D'autres priorites s'accumulent.

Le FMI a declare qu'il fallait plus d'argent pour l'education, la formation, l'integration et pour resoudre les problemes de logement de la Suede. Le budget de la defense devra augmenter apres l'adhesion a l'OTAN. Des mesures antigang plus strictes signifient que la Suede a besoin de milliers de nouvelles places de prison.

La vice-premiere ministre Ebba Busch a propose un deficit d'environ 0,5 % jusqu'a ce que la dette atteigne environ 45 % du PIB, ce qui permettrait d'augmenter le budget de 50 milliards de couronnes par an.

Selon un recent rapport commande par le gouvernement, la dette pourrait atteindre 50 % du PIB.

"Cela nous donnerait encore une grande marge de securite si nous devions nous retrouver dans une crise profonde", a declare Lars Calmfors, professeur d'economie a l'universite de Stockholm et l'un des auteurs du rapport.

SI CE N'EST PAS CASSE

D'autres, y compris au sein de la coalition gouvernementale suedoise, sont sceptiques, a la fois sur la question des deficits et sur celle de savoir si des depenses supplementaires produiraient les resultats escomptes.

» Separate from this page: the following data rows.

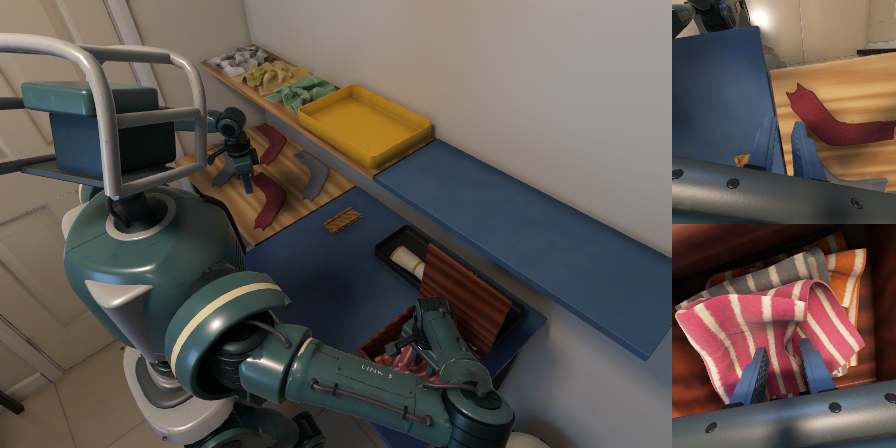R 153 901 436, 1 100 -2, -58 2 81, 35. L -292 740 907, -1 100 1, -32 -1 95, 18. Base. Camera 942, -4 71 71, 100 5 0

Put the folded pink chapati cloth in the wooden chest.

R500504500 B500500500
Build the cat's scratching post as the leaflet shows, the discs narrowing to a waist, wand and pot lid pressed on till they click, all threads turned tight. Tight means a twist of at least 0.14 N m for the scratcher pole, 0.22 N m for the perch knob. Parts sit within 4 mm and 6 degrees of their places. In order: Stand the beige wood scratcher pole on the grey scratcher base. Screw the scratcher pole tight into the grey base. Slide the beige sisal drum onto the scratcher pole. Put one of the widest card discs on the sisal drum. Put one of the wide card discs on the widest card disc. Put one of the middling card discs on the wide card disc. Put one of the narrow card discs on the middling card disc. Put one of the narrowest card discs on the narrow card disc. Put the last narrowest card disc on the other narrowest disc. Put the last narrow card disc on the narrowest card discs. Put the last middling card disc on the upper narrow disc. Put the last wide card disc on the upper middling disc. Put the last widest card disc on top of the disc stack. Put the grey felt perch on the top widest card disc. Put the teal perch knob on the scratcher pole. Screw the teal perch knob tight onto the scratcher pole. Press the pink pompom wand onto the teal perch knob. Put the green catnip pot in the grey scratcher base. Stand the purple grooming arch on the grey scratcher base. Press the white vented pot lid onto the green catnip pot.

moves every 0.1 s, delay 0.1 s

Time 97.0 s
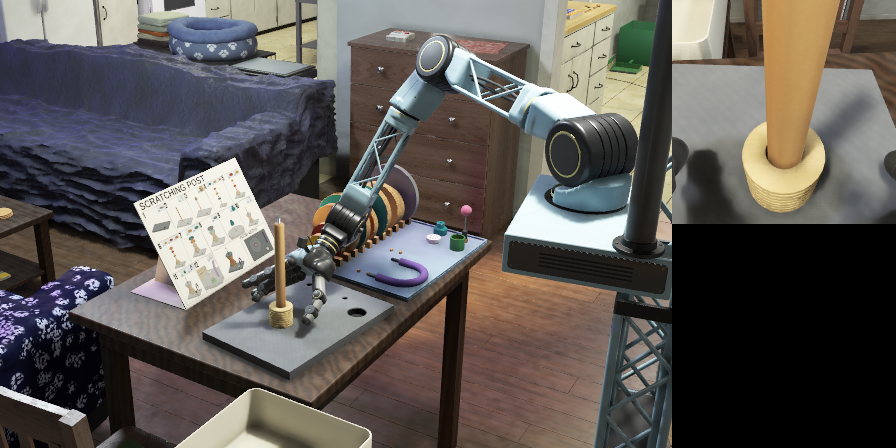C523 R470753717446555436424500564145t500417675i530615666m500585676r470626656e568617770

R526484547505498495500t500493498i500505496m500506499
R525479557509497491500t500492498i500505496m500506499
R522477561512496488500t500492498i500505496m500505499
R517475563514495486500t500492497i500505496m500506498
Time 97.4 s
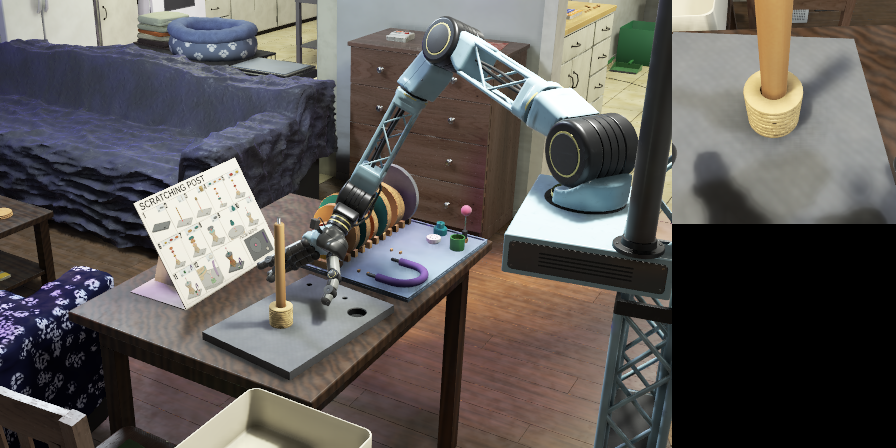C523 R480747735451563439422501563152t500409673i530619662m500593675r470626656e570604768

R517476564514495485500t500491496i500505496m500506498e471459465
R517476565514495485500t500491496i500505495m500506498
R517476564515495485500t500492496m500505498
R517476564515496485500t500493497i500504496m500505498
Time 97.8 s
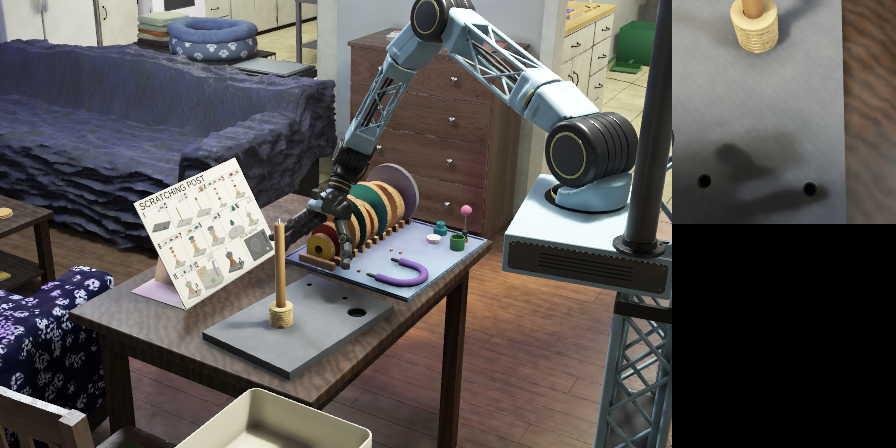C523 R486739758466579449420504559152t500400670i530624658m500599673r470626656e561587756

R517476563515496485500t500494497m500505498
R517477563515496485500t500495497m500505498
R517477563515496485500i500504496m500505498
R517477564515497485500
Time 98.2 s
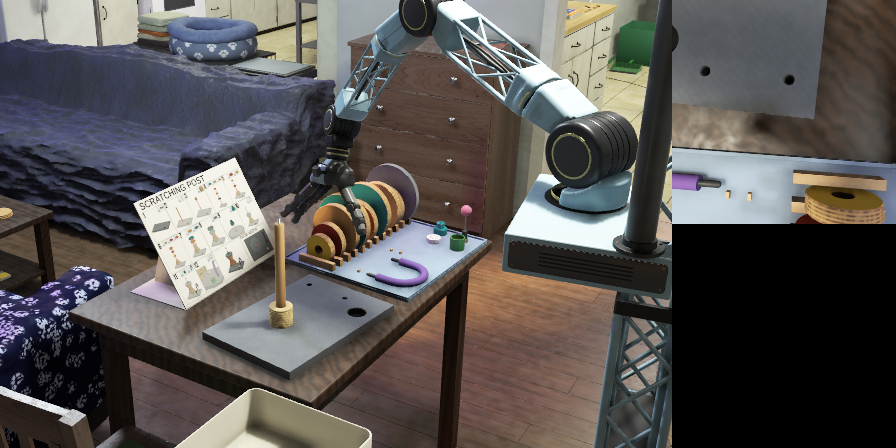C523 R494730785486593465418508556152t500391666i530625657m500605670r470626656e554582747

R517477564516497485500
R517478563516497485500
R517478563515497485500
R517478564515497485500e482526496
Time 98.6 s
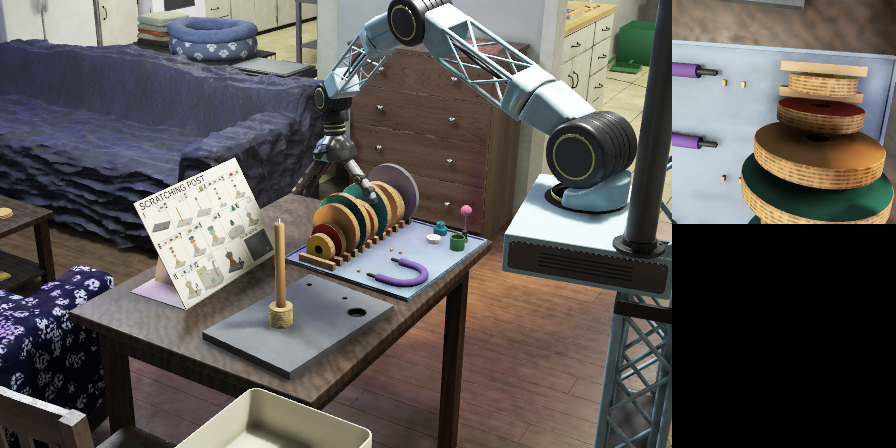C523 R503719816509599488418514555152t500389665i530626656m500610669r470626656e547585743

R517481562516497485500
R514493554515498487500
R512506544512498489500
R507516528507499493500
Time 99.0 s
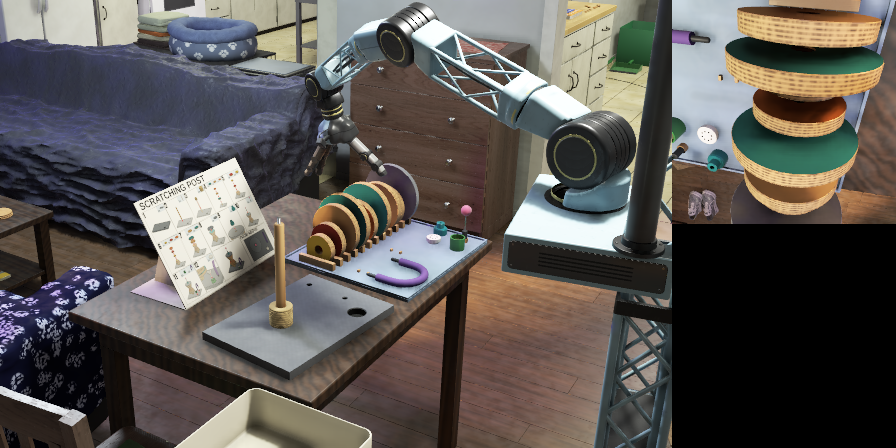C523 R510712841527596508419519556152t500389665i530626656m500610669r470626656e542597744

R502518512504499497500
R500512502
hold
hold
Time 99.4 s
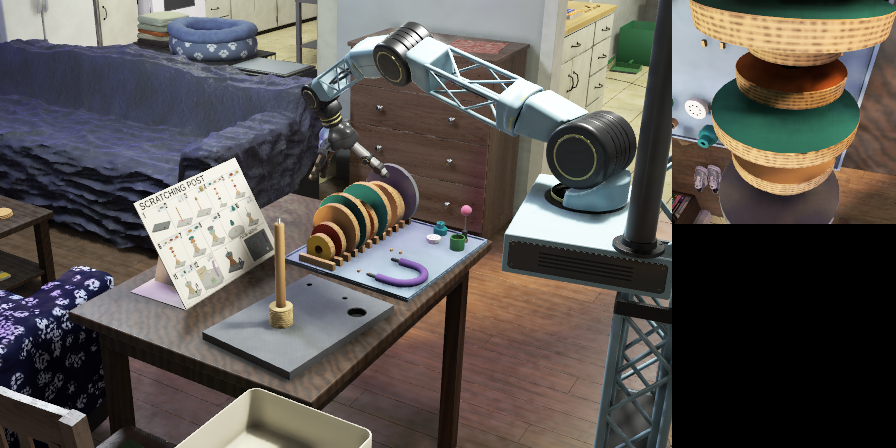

La ministre des finances, Elisabeth Svantesson, du parti modere pro-entreprises, a declare que des reductions de l'impot sur le revenu et une reforme des prestations sociales seraient un meilleur moyen d'augmenter les recettes fiscales et la croissance a long terme qu'un assouplissement des regles fiscales.

"Certains disent que nous devrions avoir un deficit a long terme. Cela reviendrait a laisser nos dettes a la generation suivante", a-t-elle declare.

Le Bureau de la dette a egalement mis en garde contre le risque de voir les depenses devenir permanentes, ce qui reduirait les reserves permettant de faire face a une future crise.

La pandemie et la recente poussee d'inflation mondiale - qui a depasse les 10 % en Suede - montrent egalement qu'il est bon de pouvoir compter sur d'importants amortisseurs budgetaires.

"Cela a sauve des entreprises et des emplois et nous a permis de rebondir rapidement", a declare Annika Winsth, economiste en chef de Nordea.

Plusieurs pays europeens sont confrontes a des coupes budgetaires douloureuses apres avoir laisse les deficits et les niveaux d'endettement s'envoler ces dernieres annees - un sort que la Suede tient a ne pas revivre.

"Je pense que nous finirons probablement par atteindre un objectif de budget equilibre", a declare Mattias Persson, economiste en chef a la Swedbank, un resultat qui entrainerait une augmentation des depenses par rapport aux niveaux actuels.

"Mais nous ne pouvons pas nous contenter de deverser de l'argent sur des choses qui ne produiront pas de valeur pour les generations futures", a-t-il ajoute.